KALICI KÖRLÜK EN BÜYÜK RİSK
Kan şekeri yüksekliğinin en önemli sonucunun küçük kan damarlarının iç yüzeyinde meydana gelen bozulma olduğunu kaydeden Sızmaz, "Bu durumdan özellikle böbrek ve retina damarları etkileniyor. Hastalığın ilerleyici seyri, kalıcı görme kaybına kadar giden komplikasyonların ana nedenidir. Mikroanjiyopati, oksidatif stres ve iltihaplanma ile yaygın bir damar hastalığı ve yeni damar oluşumları meydana gelir. Oluşan yeni damarlar, kırılgan yapıdadırlar ve bu durum görme kaybına yol açan olayların tetikleyicisidir" dedi.
Diyabetik retinopatinin retina damarlarının duvarında küçük balonlaşmalar ile başladığını ve ilerledikçe kanamalar, sinir liflerinde beslenme bozukluğu gibi durumların yaşandığını belirten Doç. Dr. Sızmaz, "Diyabetik retinopati kontrolsüz kalırsa kalıcı körlüğe yol açar ve halen dünyada önde gelen körlük nedenlerinden birisidir" dedi.

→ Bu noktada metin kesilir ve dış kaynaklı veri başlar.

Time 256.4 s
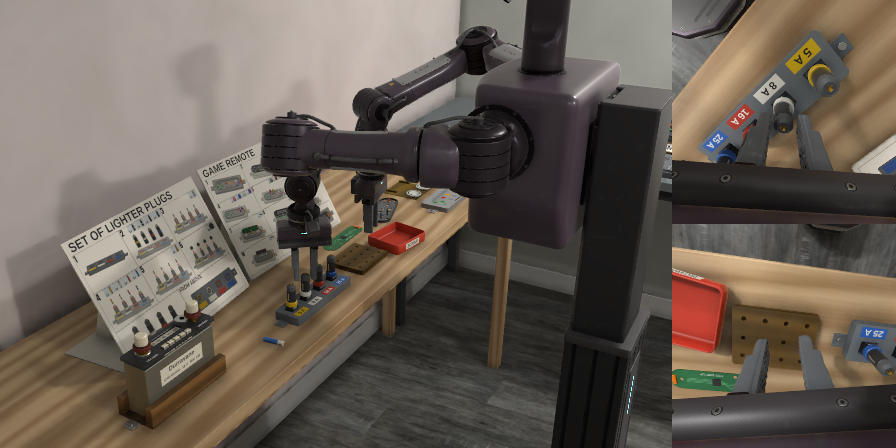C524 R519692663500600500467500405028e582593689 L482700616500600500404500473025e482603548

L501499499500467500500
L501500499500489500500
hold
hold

TANIDAN SONRAKİ 10 YILDA BELİRTİLER ÇIKIYOR
Tip I diyabet hastalarında tanıdan 20 yıl, Tip 2 diyabet hastalarında da tanıdan sonraki 10 yılda belirtilerin ortaya çıktığını bu nedenle diyabet tanısı alanların düzenli kontrollerini yaptırmasının büyük önem taşıdığını kaydeden Doç. Dr. Sızmaz, "Kan şekeri, sistemik kan basıncı, kan yağları ve böbrek fonksiyonlarının kontrol altında olması hastalığın ilerlemesini büyük oranda durdurmaktadır. Bu nedenle, hastaların göz kontrollerinin yanında sistemik yönden de düzenli kontrollerinin yapılması gerekmektedir" uyarısında bulundu.

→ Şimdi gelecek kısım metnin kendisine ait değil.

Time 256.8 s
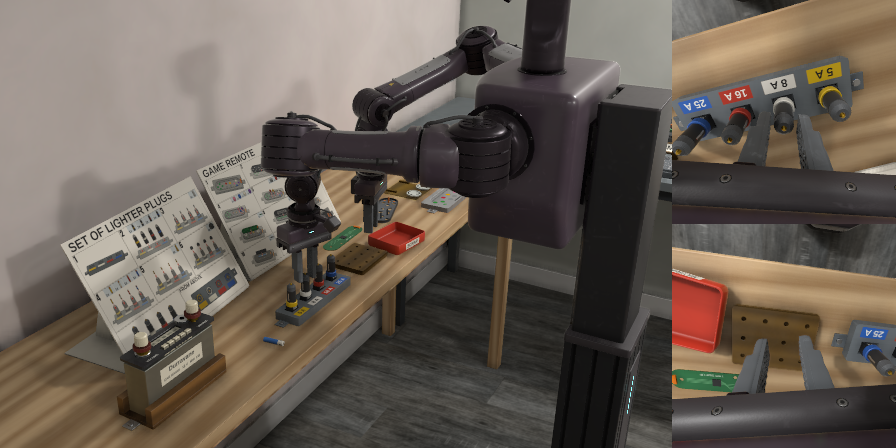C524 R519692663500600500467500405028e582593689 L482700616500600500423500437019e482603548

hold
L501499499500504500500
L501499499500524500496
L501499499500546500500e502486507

Göz bebeğinin, damla ile büyütülmesini takiben ayrıntılı bir göz dibi incelemesi yapıldığını söyleyen Doç. Dr. Sızmaz, erken dönemlerde tedavi uygulanmadan hastalığın takip edildiğini, gereken durumlarda da göz içi enjeksiyon yapıldığını kaydetti. Gözde yeni kan damarlarının oluştuğu evreye geçilmesi halinde de lazer fotokoagulasyon tedavisi uygulandığını kaydeden Sızmaz, "Diyabetik retinopatinin yaşam boyu takip ve tedavi rejimine çok sıkı uymayı gerektiren bir hastalık olduğu unutulmamalı. Hastaya, tedaviye uyum ile görme kaybının önüne geçileceği ve görmenin günlük yaşantıyı aksatmayacak düzeyde idame ettirilebileceği anlatılmalıdır" diye konuştu.